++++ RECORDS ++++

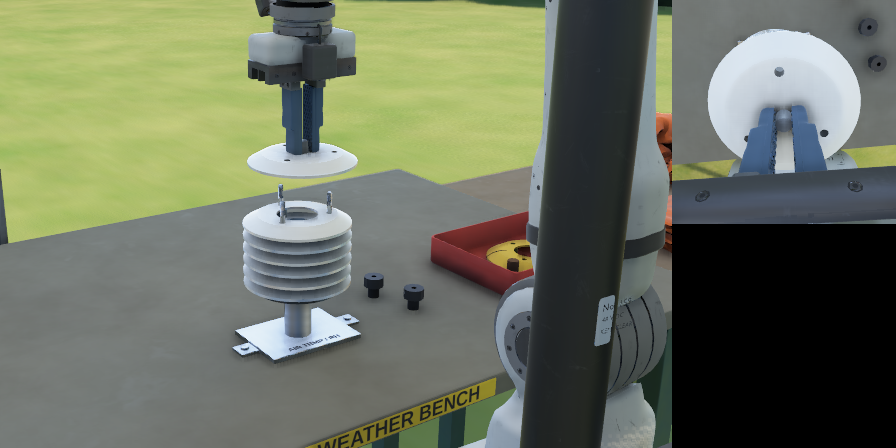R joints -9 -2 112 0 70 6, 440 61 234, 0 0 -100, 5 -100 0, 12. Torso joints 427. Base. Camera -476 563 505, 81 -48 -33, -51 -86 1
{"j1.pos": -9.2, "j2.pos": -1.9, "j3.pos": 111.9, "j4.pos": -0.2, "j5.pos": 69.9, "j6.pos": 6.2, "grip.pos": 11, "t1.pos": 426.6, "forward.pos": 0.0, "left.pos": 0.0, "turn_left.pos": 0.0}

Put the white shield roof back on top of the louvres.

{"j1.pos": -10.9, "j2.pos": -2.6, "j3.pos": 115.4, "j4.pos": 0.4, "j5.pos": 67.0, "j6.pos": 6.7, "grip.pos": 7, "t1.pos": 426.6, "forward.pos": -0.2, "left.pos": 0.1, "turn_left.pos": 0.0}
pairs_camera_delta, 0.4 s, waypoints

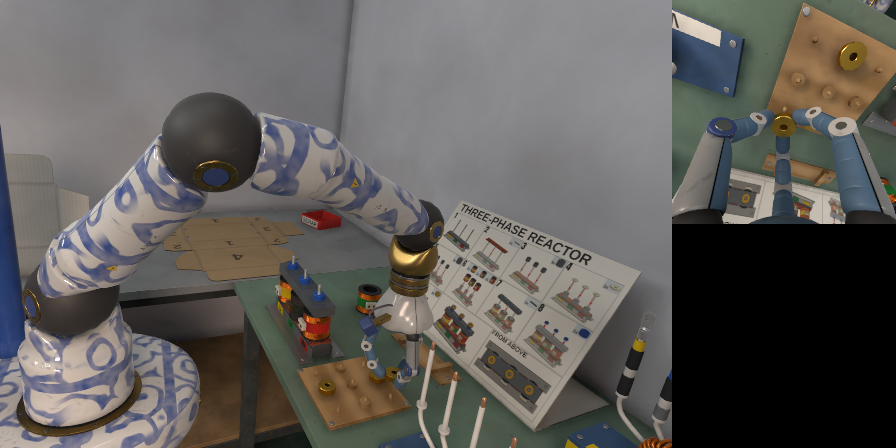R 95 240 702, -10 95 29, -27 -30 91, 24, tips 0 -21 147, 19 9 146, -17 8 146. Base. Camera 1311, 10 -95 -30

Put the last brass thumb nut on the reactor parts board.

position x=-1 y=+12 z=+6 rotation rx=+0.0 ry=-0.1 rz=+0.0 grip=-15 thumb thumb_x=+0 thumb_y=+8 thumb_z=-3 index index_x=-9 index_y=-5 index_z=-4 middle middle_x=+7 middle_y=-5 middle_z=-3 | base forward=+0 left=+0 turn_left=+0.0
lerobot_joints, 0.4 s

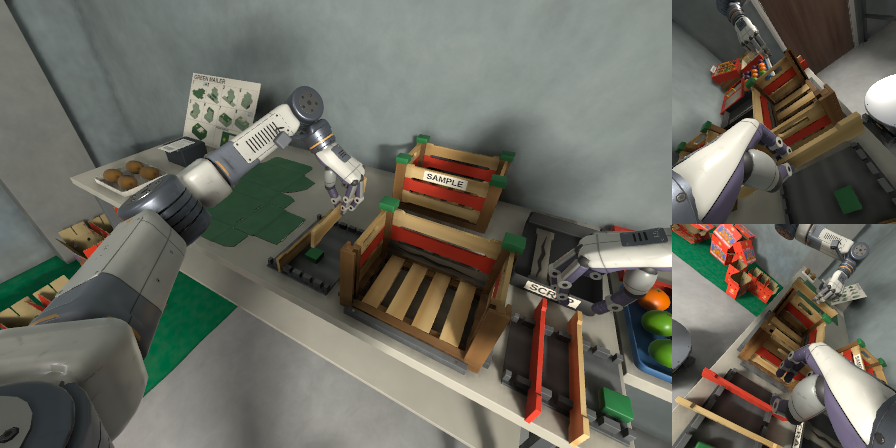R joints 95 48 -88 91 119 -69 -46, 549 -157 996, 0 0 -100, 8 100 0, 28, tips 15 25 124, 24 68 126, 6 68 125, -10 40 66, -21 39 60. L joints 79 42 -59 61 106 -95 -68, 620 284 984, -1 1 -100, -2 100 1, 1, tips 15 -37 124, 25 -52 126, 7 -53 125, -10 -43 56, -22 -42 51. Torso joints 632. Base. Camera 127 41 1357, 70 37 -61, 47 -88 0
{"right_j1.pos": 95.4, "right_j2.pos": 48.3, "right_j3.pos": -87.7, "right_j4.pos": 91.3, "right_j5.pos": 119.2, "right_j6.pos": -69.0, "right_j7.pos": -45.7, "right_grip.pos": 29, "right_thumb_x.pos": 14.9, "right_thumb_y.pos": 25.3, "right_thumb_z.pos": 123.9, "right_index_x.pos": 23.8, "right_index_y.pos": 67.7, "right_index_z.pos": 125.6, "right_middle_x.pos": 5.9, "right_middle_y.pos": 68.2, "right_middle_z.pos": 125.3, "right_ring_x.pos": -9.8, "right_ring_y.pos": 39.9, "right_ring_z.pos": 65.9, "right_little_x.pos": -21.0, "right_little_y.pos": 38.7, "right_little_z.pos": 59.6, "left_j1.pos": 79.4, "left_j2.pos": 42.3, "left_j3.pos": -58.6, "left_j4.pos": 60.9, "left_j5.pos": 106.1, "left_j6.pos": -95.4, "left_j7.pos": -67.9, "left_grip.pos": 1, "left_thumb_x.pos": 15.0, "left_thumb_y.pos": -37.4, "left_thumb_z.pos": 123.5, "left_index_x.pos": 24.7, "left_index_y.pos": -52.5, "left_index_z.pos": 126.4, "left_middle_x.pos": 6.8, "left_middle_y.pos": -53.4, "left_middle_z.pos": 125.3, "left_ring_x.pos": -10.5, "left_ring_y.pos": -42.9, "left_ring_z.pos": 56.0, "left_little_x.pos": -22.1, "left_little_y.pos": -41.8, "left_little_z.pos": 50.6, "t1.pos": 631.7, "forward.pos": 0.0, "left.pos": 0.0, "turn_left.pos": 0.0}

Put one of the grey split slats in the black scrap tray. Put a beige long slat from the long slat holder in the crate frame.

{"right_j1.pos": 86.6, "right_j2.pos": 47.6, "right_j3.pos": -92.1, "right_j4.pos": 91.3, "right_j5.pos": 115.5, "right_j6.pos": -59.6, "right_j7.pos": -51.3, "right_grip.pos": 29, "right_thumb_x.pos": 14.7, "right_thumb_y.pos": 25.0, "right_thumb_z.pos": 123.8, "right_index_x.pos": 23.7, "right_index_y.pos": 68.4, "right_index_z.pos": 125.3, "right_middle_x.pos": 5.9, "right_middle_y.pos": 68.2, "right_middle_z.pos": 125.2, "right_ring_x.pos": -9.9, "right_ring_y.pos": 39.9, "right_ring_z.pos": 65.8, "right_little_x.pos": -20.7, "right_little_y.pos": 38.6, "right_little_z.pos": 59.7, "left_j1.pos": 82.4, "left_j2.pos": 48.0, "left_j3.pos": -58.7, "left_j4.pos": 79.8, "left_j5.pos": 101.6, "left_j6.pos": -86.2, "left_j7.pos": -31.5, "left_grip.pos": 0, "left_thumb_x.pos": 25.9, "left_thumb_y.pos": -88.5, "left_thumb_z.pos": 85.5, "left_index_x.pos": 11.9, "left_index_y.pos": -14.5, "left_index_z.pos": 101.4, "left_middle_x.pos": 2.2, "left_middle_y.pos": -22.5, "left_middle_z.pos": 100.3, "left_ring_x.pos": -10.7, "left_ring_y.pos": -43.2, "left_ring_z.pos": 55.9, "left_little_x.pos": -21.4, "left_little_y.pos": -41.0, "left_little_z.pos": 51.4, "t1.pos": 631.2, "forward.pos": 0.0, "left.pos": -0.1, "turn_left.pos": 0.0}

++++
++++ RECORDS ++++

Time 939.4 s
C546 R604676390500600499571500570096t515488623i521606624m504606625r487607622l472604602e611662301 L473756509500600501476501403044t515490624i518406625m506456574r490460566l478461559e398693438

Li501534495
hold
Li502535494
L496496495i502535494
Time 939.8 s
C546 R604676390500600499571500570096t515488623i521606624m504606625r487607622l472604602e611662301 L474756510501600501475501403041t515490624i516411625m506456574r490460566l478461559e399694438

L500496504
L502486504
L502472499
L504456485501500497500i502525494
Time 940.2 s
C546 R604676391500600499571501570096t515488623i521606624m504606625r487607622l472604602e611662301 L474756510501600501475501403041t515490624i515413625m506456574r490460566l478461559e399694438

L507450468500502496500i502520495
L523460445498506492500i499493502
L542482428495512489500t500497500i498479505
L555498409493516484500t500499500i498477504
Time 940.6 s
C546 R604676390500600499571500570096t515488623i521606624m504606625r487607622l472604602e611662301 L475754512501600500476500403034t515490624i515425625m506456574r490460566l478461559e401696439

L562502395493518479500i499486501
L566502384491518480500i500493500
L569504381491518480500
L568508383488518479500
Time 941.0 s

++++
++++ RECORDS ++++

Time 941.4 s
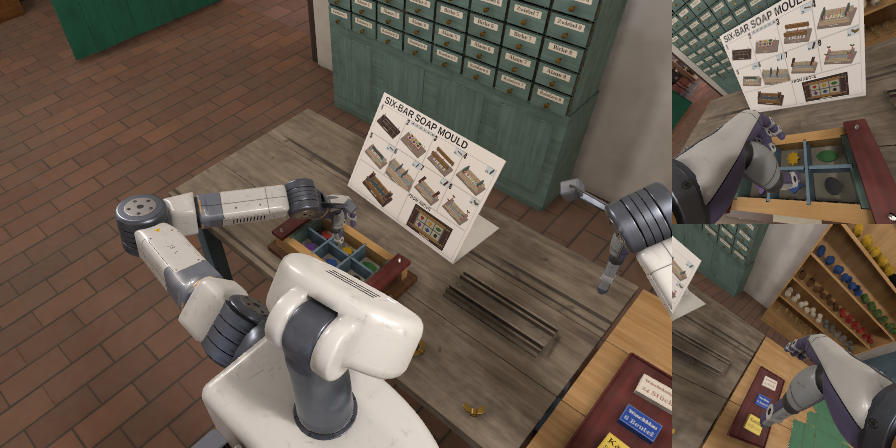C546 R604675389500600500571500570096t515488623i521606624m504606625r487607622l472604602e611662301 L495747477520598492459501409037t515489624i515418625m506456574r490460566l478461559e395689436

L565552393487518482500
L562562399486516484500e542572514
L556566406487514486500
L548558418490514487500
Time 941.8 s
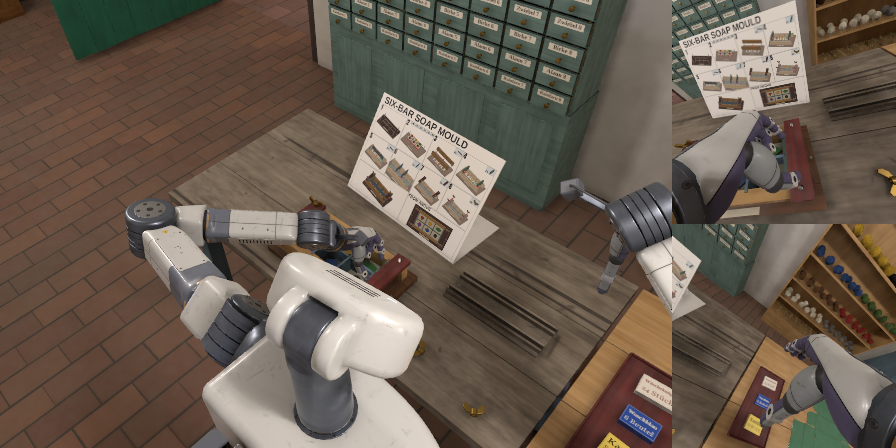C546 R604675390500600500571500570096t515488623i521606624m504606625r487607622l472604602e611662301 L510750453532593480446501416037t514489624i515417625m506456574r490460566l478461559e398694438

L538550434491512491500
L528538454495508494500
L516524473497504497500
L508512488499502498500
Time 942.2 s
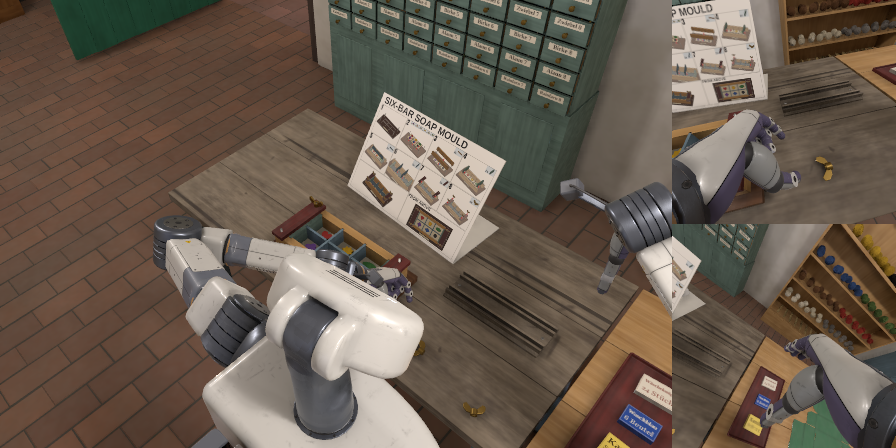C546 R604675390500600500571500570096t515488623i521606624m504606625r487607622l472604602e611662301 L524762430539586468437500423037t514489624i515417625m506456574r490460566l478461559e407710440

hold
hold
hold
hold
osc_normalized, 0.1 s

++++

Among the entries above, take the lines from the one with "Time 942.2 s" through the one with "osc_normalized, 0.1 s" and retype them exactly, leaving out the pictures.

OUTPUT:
Time 942.2 s
C546 R604675390500600500571500570096t515488623i521606624m504606625r487607622l472604602e611662301 L524762430539586468437500423037t514489624i515417625m506456574r490460566l478461559e407710440

hold
hold
hold
hold
osc_normalized, 0.1 s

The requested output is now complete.